Rosie Wilby: I Am Nesia

Review by Paris Gourtsoyannis | 10 Aug 2008

A popular technique used in trashier film and television is to take an attractive actress and give her thick-rimmed, thick-lensed glasses, ill fitting clothes and a terrible hairdo, setting up a climax in which the awkward, undesireable geek is revealed as a ‘secret’ beauty. Rosie Wilby’s stand up set, entitled I Am Nesia, relies on a similar form of misdirection being perpetrated against the audience; they are willing victims, one and all.

Resplendant in white coat, glasses and goggles, boasting a boffin’s nasal tone and nervous snicker, she is utterly believable as an expert in the study of memory. Wilby, a science graduate and relative Fringe newcomer in only her third year, marshalls an identity so compelling that she is even able to expose its falsehood without losing her credibility – indeed, doing it a power of good when she exposes the bikini she has on under her labcoat.

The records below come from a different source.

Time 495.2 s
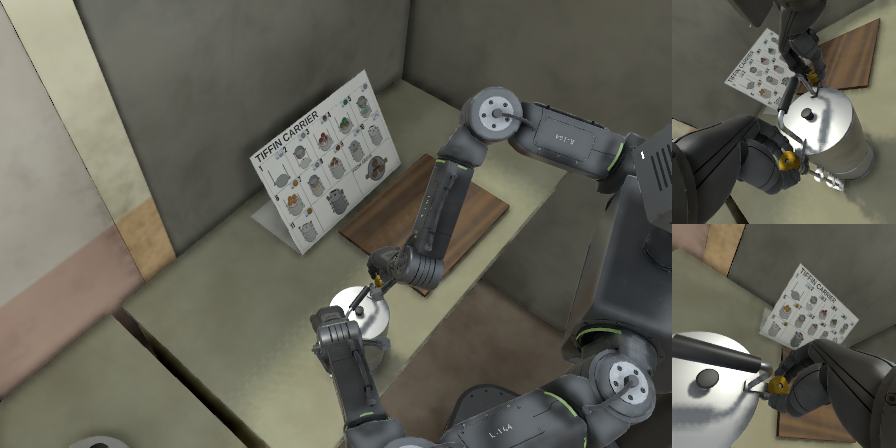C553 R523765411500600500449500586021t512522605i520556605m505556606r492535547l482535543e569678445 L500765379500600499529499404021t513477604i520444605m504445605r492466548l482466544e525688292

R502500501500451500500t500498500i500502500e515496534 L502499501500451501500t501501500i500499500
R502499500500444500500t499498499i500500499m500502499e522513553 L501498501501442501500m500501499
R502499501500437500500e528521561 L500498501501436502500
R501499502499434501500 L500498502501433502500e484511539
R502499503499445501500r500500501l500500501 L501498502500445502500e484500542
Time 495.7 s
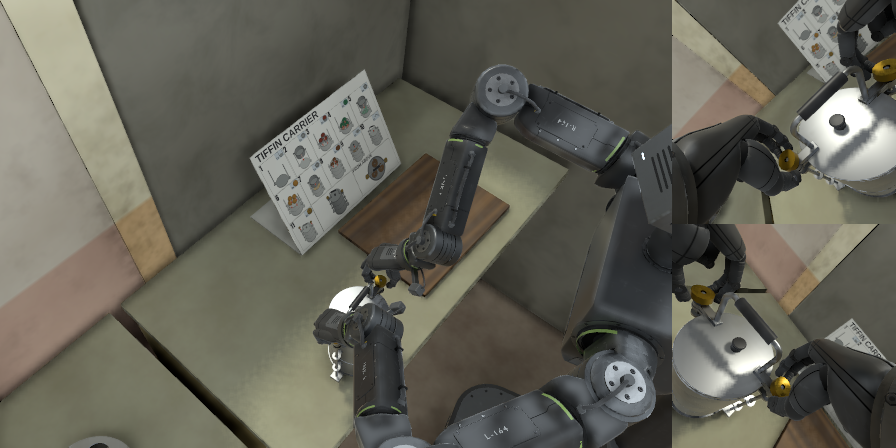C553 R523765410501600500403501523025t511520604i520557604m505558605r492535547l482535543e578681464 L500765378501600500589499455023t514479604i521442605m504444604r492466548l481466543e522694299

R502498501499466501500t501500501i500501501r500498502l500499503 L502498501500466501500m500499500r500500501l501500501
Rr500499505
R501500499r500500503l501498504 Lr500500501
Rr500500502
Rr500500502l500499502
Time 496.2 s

Sexual innuendo forms the basis of much of Wilby’s matieral, and while repetitive nods to her conquests become tiresome, she sells herself as the naughty neuroscientist flawlessly, like some anti-Nutty Professor in the mould of Jerry Lewis. The material is too reliant on expositionary elements to get many laughs, but the theme of memory knits the performance together creatively and coherently.

Wilby’s development as a comic is incomplete; her confidence is easily shaken and her delivery drops off dramatically towards the end of her set. However, originality and a strong sense of character should see her the rest of the way soon enough.